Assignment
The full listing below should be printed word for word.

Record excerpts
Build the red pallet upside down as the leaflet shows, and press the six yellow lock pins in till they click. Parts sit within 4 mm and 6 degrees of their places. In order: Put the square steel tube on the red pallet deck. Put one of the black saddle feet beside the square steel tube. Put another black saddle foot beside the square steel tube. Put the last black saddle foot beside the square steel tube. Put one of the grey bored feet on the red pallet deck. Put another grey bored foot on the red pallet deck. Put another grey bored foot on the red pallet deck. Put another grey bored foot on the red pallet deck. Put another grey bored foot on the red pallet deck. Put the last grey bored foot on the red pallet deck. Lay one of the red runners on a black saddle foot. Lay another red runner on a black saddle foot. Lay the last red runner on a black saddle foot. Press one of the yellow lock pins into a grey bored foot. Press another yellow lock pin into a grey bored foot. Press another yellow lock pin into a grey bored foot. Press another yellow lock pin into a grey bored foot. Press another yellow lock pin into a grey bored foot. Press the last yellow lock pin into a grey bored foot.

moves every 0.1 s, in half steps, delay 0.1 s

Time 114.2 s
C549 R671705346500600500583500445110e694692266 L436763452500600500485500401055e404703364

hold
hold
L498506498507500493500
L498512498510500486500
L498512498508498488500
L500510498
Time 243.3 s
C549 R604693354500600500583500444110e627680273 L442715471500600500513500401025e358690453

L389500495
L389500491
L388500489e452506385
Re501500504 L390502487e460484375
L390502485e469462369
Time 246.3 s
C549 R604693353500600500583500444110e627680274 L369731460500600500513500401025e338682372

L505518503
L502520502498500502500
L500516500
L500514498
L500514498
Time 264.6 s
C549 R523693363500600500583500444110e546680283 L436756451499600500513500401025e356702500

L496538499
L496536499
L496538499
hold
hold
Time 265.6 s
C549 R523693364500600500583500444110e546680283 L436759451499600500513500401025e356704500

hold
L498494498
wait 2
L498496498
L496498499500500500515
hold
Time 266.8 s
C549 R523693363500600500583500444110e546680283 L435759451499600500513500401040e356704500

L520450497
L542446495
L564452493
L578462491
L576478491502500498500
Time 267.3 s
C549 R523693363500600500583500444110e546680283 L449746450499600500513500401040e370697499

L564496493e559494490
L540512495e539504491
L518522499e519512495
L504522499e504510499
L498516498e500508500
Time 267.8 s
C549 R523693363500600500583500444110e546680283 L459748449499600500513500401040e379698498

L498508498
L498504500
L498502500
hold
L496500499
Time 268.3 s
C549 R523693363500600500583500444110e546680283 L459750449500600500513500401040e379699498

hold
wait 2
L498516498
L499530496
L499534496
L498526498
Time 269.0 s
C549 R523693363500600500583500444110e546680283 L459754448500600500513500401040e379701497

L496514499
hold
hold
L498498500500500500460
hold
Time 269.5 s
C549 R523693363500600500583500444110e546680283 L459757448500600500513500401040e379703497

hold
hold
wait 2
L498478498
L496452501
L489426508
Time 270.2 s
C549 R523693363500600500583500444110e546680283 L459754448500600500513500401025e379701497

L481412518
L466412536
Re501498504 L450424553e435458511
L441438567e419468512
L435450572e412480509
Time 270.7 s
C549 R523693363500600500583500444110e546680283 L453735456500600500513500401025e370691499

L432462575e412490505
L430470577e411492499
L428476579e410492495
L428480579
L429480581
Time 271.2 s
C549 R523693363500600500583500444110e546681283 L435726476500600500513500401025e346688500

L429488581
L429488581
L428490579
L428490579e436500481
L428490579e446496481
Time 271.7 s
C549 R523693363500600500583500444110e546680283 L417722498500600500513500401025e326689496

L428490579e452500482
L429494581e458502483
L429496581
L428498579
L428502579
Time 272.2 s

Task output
Build the red pallet upside down as the leaflet shows, and press the six yellow lock pins in till they click. Parts sit within 4 mm and 6 degrees of their places. In order: Put the square steel tube on the red pallet deck. Put one of the black saddle feet beside the square steel tube. Put another black saddle foot beside the square steel tube. Put the last black saddle foot beside the square steel tube. Put one of the grey bored feet on the red pallet deck. Put another grey bored foot on the red pallet deck. Put another grey bored foot on the red pallet deck. Put another grey bored foot on the red pallet deck. Put another grey bored foot on the red pallet deck. Put the last grey bored foot on the red pallet deck. Lay one of the red runners on a black saddle foot. Lay another red runner on a black saddle foot. Lay the last red runner on a black saddle foot. Press one of the yellow lock pins into a grey bored foot. Press another yellow lock pin into a grey bored foot. Press another yellow lock pin into a grey bored foot. Press another yellow lock pin into a grey bored foot. Press another yellow lock pin into a grey bored foot. Press the last yellow lock pin into a grey bored foot.

moves every 0.1 s, in half steps, delay 0.1 s

Time 114.2 s
C549 R671705346500600500583500445110e694692266 L436763452500600500485500401055e404703364

hold
hold
L498506498507500493500
L498512498510500486500
L498512498508498488500
L500510498
Time 243.3 s
C549 R604693354500600500583500444110e627680273 L442715471500600500513500401025e358690453

L389500495
L389500491
L388500489e452506385
Re501500504 L390502487e460484375
L390502485e469462369
Time 246.3 s
C549 R604693353500600500583500444110e627680274 L369731460500600500513500401025e338682372

L505518503
L502520502498500502500
L500516500
L500514498
L500514498
Time 264.6 s
C549 R523693363500600500583500444110e546680283 L436756451499600500513500401025e356702500

L496538499
L496536499
L496538499
hold
hold
Time 265.6 s
C549 R523693364500600500583500444110e546680283 L436759451499600500513500401025e356704500

hold
L498494498
wait 2
L498496498
L496498499500500500515
hold
Time 266.8 s
C549 R523693363500600500583500444110e546680283 L435759451499600500513500401040e356704500

L520450497
L542446495
L564452493
L578462491
L576478491502500498500
Time 267.3 s
C549 R523693363500600500583500444110e546680283 L449746450499600500513500401040e370697499

L564496493e559494490
L540512495e539504491
L518522499e519512495
L504522499e504510499
L498516498e500508500
Time 267.8 s
C549 R523693363500600500583500444110e546680283 L459748449499600500513500401040e379698498

L498508498
L498504500
L498502500
hold
L496500499
Time 268.3 s
C549 R523693363500600500583500444110e546680283 L459750449500600500513500401040e379699498

hold
wait 2
L498516498
L499530496
L499534496
L498526498
Time 269.0 s
C549 R523693363500600500583500444110e546680283 L459754448500600500513500401040e379701497

L496514499
hold
hold
L498498500500500500460
hold
Time 269.5 s
C549 R523693363500600500583500444110e546680283 L459757448500600500513500401040e379703497

hold
hold
wait 2
L498478498
L496452501
L489426508
Time 270.2 s
C549 R523693363500600500583500444110e546680283 L459754448500600500513500401025e379701497

L481412518
L466412536
Re501498504 L450424553e435458511
L441438567e419468512
L435450572e412480509
Time 270.7 s
C549 R523693363500600500583500444110e546680283 L453735456500600500513500401025e370691499

L432462575e412490505
L430470577e411492499
L428476579e410492495
L428480579
L429480581
Time 271.2 s
C549 R523693363500600500583500444110e546681283 L435726476500600500513500401025e346688500

L429488581
L429488581
L428490579
L428490579e436500481
L428490579e446496481
Time 271.7 s
C549 R523693363500600500583500444110e546680283 L417722498500600500513500401025e326689496

L428490579e452500482
L429494581e458502483
L429496581
L428498579
L428502579
Time 272.2 s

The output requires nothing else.